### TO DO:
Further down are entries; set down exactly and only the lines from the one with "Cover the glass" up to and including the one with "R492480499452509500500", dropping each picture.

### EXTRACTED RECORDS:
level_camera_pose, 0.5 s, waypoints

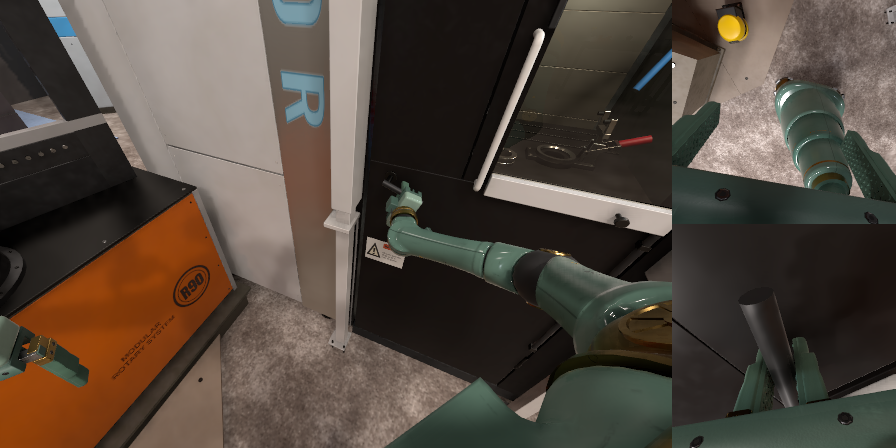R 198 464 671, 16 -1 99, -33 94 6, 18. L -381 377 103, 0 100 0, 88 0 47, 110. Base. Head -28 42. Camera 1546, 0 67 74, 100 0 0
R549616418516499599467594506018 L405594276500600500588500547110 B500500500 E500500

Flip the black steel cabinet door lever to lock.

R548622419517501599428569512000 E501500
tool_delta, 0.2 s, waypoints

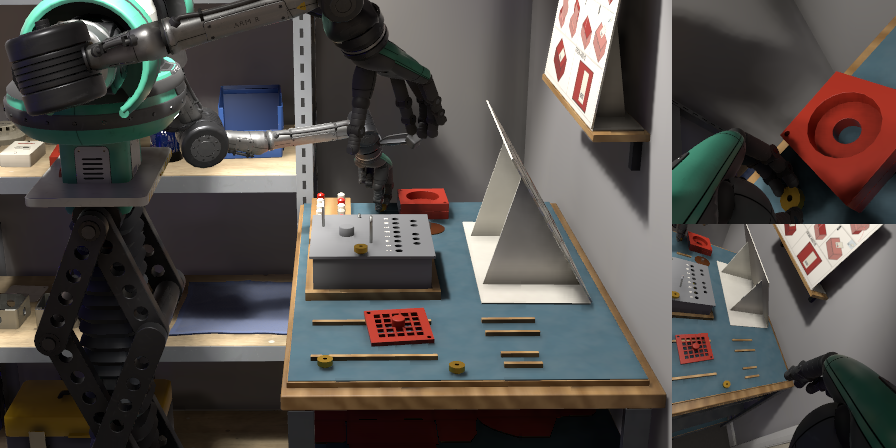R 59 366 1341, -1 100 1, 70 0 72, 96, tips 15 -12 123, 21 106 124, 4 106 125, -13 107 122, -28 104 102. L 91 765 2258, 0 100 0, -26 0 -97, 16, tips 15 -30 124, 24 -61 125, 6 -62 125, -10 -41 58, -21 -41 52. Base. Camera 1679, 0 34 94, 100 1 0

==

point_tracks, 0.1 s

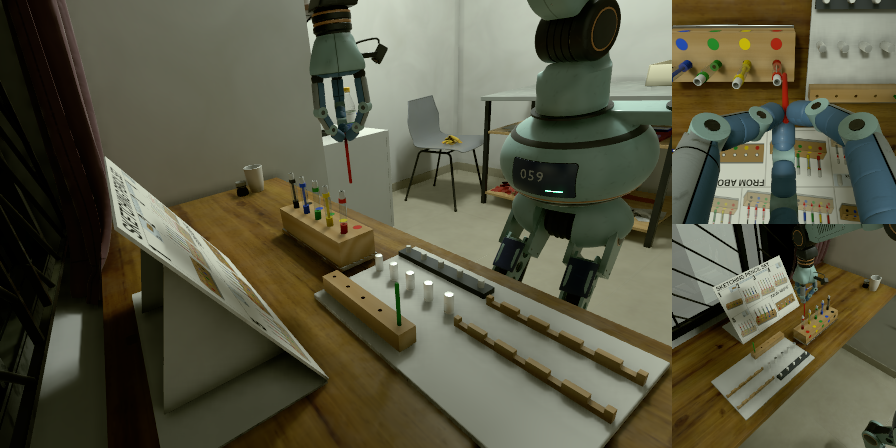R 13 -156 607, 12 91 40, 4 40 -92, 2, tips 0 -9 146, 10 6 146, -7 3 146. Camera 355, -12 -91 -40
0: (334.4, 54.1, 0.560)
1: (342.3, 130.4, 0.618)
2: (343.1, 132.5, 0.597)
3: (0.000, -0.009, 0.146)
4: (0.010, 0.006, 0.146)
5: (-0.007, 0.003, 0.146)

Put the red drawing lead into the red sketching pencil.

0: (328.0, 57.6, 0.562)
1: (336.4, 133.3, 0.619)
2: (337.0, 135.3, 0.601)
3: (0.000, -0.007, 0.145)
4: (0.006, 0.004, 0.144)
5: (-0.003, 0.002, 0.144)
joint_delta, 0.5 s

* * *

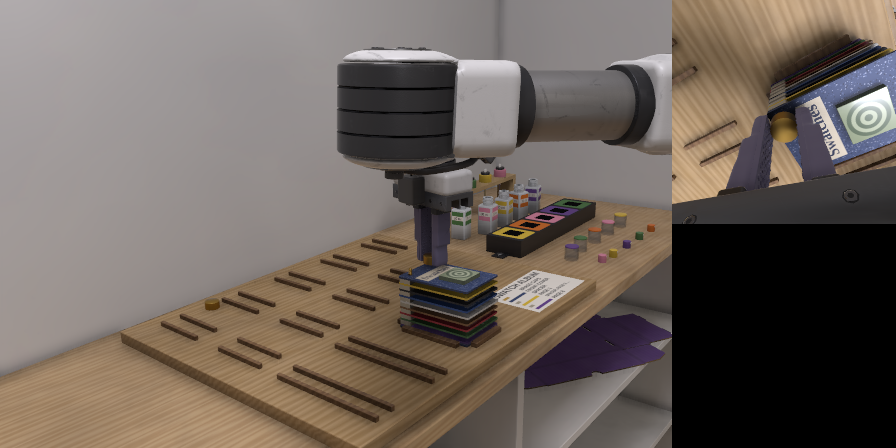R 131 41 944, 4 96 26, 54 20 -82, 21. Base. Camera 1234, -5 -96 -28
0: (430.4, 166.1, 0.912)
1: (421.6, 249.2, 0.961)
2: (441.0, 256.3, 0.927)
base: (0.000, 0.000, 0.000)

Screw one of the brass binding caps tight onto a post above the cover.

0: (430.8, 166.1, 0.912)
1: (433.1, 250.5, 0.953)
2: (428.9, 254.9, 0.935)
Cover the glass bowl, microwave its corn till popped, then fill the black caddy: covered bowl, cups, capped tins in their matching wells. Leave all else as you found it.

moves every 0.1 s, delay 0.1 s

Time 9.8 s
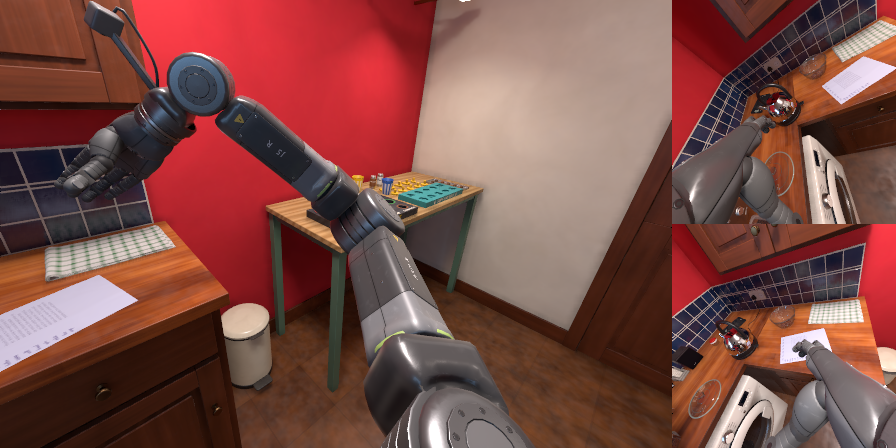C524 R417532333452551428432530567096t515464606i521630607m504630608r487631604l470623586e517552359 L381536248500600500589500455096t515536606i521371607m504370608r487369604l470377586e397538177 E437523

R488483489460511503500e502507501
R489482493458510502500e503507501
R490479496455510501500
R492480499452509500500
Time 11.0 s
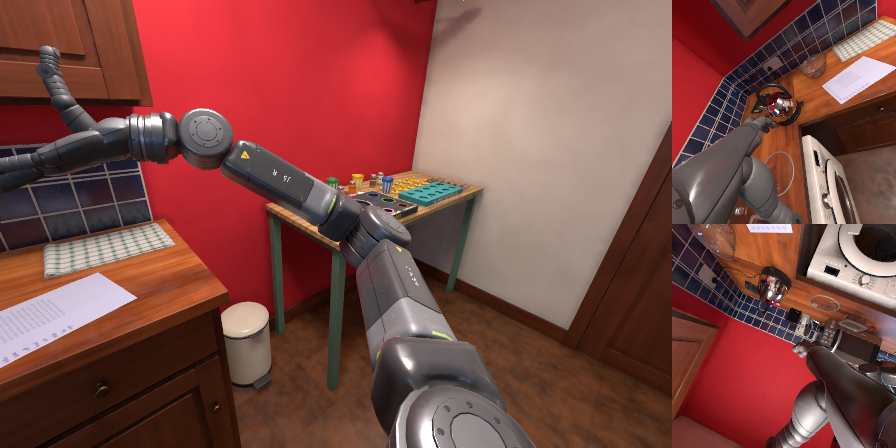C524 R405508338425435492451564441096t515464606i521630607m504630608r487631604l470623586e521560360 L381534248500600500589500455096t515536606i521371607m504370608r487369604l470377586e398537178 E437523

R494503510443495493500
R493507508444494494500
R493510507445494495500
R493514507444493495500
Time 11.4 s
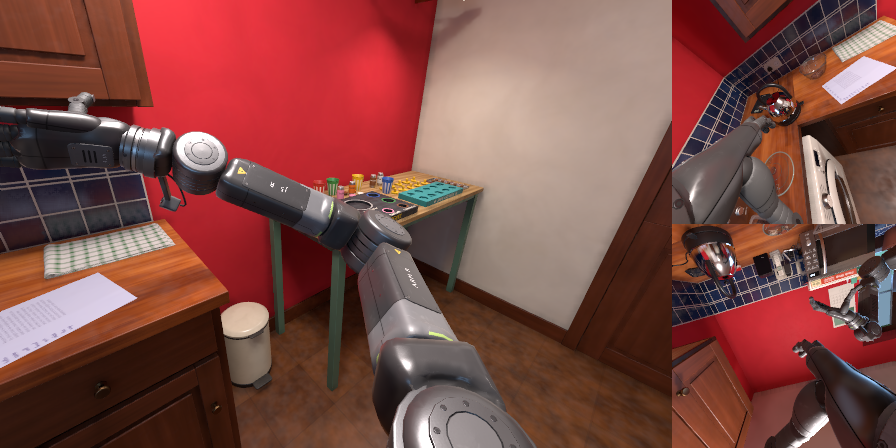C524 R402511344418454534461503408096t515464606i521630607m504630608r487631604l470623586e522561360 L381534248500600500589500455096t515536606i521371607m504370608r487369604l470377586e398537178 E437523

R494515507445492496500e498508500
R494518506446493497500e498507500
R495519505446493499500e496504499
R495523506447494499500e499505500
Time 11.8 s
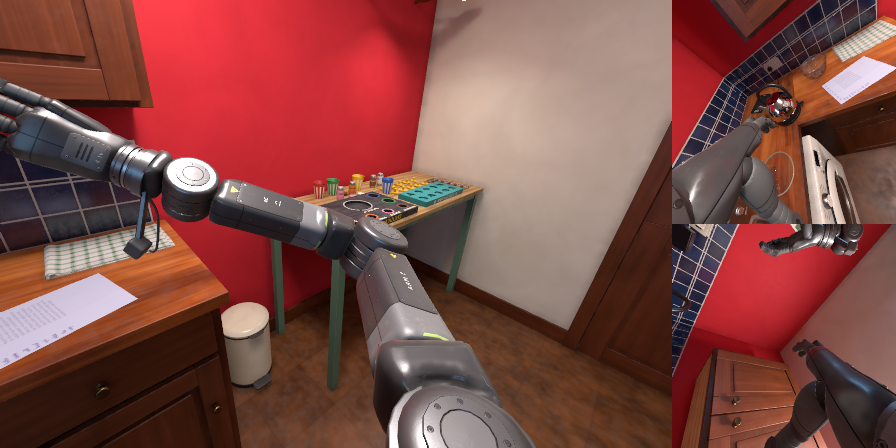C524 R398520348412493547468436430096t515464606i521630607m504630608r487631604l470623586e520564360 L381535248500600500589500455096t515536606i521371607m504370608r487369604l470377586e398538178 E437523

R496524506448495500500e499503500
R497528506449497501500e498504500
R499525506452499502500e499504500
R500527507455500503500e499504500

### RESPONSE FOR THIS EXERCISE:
Cover the glass bowl, microwave its corn till popped, then fill the black caddy: covered bowl, cups, capped tins in their matching wells. Leave all else as you found it.

moves every 0.1 s, delay 0.1 s

Time 9.8 s
C524 R417532333452551428432530567096t515464606i521630607m504630608r487631604l470623586e517552359 L381536248500600500589500455096t515536606i521371607m504370608r487369604l470377586e397538177 E437523

R488483489460511503500e502507501
R489482493458510502500e503507501
R490479496455510501500
R492480499452509500500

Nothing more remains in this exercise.